When the server receives a list of md5 hashes representing all the skins in the user’s collection, it replies with a pre-signed S3 URL for each skin that is currently missing in the museum. The user’s browser receives these URLs and begins uploading the skins directly to S3 in parallel. Once each skin is complete the client pings the museum’s server again to let it know the upload is complete. Since looking up md5 hashes in the database, and getting pre-signed URLs from AWS are both relatively efficient, the Museum can handle a nearly unbounded number of concurrent file uploads by taking advantage of the infinite scalability of AWS’s S3.
Make it affordable
Once the skins are in S3, and the Museum’s server has been made aware of this fact, the critical work is done. The user can now safely lose interest and the museum will not lose out on any artifacts. However, before the skins are available for users to view we need to process the skin. This requires downloading the skin, unpacking it, extracting indexable text and taking a screenshot of it using webamp.org and Puppeteer, and uploading that screenshot to S3.
These are all relatively taxing on the server, especially if attempted in parallel. The museum manages this by maintaining a queue of skins which have been uploaded but not yet processed.

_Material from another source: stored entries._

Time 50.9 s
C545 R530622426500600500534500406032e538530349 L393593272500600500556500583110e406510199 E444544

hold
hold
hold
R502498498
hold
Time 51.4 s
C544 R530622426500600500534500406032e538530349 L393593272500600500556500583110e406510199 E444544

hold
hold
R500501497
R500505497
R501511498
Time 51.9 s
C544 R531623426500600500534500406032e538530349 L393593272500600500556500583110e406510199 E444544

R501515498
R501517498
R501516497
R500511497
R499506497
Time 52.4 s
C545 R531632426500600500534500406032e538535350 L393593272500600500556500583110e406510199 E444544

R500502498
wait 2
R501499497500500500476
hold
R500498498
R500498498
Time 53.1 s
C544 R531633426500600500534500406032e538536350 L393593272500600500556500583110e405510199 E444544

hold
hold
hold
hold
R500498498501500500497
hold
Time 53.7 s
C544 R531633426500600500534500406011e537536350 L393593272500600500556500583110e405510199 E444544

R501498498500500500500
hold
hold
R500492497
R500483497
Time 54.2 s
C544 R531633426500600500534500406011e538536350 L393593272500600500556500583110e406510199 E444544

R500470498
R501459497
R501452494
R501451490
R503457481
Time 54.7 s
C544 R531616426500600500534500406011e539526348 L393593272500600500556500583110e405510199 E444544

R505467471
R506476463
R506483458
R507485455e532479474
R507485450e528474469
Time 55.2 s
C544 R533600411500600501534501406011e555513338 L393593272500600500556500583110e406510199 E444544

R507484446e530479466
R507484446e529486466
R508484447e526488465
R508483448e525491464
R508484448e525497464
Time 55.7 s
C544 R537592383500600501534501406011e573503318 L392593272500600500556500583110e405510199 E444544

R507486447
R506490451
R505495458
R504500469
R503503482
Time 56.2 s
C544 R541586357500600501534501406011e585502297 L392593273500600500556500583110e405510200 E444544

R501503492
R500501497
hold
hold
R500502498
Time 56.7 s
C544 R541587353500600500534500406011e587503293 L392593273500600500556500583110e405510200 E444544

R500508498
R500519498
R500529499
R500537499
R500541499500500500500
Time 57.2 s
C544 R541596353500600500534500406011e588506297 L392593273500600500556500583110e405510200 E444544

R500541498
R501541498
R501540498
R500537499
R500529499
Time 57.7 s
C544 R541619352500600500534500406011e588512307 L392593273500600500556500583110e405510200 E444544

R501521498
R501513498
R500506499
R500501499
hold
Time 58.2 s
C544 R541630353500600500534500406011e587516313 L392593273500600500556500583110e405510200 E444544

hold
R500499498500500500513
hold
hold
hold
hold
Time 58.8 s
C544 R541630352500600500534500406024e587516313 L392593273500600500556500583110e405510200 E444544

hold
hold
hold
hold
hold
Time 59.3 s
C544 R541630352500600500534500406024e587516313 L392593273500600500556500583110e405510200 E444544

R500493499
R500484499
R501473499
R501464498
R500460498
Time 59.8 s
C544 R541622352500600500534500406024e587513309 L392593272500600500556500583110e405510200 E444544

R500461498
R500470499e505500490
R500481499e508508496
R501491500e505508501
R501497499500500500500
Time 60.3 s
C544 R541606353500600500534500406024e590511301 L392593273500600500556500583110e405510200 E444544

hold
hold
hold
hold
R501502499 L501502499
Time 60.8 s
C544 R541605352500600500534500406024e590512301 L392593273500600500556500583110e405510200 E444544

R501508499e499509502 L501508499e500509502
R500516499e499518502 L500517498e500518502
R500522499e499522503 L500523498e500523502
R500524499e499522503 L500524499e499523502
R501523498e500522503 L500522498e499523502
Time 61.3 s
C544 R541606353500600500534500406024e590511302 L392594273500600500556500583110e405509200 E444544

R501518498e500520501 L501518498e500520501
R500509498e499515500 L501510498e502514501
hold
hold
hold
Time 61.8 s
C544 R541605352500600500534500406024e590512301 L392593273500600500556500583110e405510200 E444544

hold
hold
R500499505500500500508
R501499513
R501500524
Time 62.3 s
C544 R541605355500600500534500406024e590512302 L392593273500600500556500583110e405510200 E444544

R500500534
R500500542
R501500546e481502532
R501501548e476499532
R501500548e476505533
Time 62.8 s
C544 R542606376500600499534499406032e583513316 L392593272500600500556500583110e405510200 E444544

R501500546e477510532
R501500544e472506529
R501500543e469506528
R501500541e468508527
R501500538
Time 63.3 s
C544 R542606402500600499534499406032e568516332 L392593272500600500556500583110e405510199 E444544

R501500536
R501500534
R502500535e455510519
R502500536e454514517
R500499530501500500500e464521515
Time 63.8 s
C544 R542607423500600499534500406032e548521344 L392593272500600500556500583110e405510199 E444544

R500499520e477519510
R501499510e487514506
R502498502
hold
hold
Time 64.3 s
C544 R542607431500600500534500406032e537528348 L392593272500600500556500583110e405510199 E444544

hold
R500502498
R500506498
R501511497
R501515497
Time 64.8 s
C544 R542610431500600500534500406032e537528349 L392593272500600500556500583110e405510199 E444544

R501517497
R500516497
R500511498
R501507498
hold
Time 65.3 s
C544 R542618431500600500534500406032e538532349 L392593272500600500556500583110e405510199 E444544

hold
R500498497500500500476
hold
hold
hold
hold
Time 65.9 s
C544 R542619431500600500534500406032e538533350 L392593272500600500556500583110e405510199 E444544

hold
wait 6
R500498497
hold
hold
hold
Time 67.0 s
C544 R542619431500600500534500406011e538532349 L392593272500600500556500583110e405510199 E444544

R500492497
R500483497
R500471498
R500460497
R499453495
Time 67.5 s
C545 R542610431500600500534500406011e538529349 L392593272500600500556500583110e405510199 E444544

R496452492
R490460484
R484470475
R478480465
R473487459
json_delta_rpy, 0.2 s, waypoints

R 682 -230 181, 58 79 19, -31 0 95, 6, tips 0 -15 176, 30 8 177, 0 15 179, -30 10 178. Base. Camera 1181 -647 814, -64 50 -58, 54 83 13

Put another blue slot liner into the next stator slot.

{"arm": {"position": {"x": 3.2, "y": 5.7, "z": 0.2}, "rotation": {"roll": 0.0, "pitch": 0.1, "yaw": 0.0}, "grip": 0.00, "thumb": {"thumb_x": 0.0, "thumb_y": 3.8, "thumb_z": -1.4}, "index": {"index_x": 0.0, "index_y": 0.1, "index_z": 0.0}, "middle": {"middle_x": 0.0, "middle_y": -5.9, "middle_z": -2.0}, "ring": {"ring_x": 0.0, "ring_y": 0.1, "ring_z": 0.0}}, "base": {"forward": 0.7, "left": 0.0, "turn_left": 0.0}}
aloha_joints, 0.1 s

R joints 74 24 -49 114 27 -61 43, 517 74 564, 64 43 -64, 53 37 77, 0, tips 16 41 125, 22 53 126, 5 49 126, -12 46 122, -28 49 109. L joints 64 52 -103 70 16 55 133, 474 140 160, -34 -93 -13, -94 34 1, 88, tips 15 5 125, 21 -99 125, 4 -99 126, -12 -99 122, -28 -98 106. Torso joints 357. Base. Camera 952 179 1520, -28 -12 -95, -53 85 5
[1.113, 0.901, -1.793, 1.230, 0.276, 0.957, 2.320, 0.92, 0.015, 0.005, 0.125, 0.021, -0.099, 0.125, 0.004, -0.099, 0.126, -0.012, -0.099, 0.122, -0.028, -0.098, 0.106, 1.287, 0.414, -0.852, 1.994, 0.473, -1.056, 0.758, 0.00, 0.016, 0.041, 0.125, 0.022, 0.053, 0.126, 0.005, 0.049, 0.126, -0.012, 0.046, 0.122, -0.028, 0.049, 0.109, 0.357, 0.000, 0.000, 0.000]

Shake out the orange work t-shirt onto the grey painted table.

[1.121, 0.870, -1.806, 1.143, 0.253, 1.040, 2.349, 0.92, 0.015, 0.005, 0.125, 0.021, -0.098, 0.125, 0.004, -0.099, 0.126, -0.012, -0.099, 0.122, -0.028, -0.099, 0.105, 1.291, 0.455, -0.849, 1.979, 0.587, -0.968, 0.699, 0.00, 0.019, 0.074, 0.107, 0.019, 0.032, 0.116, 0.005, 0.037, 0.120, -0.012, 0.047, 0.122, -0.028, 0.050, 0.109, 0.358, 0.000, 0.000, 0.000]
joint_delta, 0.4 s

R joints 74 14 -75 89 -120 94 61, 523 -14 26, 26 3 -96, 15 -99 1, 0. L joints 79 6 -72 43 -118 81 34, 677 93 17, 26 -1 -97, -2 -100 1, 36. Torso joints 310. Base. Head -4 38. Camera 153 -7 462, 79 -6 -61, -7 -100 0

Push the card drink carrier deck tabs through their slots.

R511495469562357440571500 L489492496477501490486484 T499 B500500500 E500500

If the museum were a business, I might have opted to employ a serverless architecture which could scale horizontally to ensure skins get processed immediately even during upload spikes. But the museum is not a business, and instead must run as close to free as possible. To enable this, we simply allocate a single worker on the museum’s server to process skins. During a spike, the processing queue might get arbitrarily delayed, but it will always complete eventually, and never runs the risk of unexpectedly triggering an expensive AWS bill.
Reflections
While we do get a small handful of skins uploaded every day or so, the majority of new skins have come from massive bulk uploads, usually correlated with a viral post about the museum somewhere.
In retrospect, this upload flow was designed, engineered, and built for just a handful of very special power users each performing just a single bulk upload. By building with these users in mind before they ever arrived, we’ve been able to capitalize on those fleeting moments when a viral post about the Museum attracted them, and they opted to contribute their personal collections.
I love how this has created a virtuous positive feedback loop. More skins attracts more attention, attracts more power users, resulting in even more skins and thus even more attention. The outcome of this feedback loop is that now over 100,000 (and counting) unique works of art are preserved and made accessible online for another generation to experience.